AI’s Impact on Safety in the Future
Anthony’s goal is to reduce injury risk in the safety field by using AI to analyze current, relevant data.
“Believe it or not, one of the things that has killed safety in the years is not having data that you can quantify, that you can utilize verses still using data that’s five years old for training, for improving and even for risk management,” he said. “You cannot use this old data.”
He is also passionate about quality of life after retirement and the long-term cost of workplace injuries including chronic pain, medication dependency and more.
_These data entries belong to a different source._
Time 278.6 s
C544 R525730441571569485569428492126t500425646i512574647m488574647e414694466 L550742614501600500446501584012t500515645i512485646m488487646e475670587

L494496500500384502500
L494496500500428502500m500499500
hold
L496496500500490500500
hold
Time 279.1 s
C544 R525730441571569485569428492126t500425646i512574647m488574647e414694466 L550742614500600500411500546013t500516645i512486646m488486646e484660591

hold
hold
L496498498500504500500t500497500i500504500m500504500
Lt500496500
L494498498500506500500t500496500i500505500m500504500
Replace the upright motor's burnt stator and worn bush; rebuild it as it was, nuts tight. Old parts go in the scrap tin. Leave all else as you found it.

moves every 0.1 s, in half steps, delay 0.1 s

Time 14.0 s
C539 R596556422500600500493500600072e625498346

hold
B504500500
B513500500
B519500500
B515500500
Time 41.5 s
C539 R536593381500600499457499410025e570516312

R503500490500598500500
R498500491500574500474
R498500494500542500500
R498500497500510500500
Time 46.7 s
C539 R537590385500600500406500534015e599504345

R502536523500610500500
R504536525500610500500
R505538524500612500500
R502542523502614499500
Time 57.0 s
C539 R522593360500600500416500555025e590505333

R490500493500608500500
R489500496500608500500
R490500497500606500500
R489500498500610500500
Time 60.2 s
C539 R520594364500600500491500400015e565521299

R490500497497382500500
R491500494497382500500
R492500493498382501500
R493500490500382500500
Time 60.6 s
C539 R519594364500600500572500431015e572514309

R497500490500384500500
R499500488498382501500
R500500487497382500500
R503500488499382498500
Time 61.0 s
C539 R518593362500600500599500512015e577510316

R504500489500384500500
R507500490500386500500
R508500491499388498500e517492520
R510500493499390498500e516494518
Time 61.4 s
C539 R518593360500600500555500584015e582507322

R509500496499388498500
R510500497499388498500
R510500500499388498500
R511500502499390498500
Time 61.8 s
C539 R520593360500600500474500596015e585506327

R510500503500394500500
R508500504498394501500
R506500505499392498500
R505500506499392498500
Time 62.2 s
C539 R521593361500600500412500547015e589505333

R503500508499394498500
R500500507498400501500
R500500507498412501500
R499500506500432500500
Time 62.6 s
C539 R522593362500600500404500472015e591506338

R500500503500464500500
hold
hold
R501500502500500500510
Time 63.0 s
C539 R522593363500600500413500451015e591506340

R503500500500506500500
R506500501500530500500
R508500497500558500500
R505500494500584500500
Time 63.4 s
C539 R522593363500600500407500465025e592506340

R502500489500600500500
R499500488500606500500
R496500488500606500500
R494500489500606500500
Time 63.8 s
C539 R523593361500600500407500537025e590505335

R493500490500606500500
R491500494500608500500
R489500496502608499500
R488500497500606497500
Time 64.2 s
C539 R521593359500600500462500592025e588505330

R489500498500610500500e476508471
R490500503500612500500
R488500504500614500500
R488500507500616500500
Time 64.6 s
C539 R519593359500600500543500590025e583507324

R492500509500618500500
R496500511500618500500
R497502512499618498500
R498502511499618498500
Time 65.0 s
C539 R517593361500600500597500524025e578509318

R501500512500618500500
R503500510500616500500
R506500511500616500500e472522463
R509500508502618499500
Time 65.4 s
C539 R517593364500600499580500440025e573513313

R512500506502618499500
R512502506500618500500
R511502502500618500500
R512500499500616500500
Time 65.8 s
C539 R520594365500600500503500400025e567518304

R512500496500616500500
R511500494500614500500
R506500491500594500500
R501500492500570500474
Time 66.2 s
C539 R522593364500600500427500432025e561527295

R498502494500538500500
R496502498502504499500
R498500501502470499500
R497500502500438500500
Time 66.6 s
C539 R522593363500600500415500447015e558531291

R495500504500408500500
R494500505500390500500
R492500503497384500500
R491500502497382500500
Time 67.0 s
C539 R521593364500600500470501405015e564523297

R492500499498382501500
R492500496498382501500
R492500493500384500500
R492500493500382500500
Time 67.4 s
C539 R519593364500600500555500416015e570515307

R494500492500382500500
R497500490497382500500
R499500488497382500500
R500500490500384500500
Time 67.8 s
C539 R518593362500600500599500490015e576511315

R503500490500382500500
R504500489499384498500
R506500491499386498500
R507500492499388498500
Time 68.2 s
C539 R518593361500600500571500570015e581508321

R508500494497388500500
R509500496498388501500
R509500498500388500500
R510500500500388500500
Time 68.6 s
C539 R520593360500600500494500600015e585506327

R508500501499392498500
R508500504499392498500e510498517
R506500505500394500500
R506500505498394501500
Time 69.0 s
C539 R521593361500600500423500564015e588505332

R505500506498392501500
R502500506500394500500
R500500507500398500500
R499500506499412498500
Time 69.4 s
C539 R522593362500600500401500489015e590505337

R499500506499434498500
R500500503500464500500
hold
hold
By using AI to enhance safety in the workplace, these chronic conditions may be reduced.
“Columbia Southern University opened the door for me to connect with professional organizations where I was first introduced to AI in safety, AI-driven risk management and wearable technology,” he said. “By taking advantage of those opportunities while pursuing my degree, I was able to gain new knowledge, think beyond traditional approaches to safety and envision how these emerging tools can shape the future of our profession.”
“My dream is to one day return to CSU as a professor, teaching future Knights about AI in safety, AI risk management, and wearable technology, so I can pour my real-world experience back into the classroom and help the next generation go even further than I have.”
Disclaimer: These testimonials may not reflect the experience of all CSU students.
Multiple factors, including prior experience, geography, and degree field, affect career outcomes.
CSU does not guarantee a job, promotion, salary increase, eligibility for a position, or other career growth.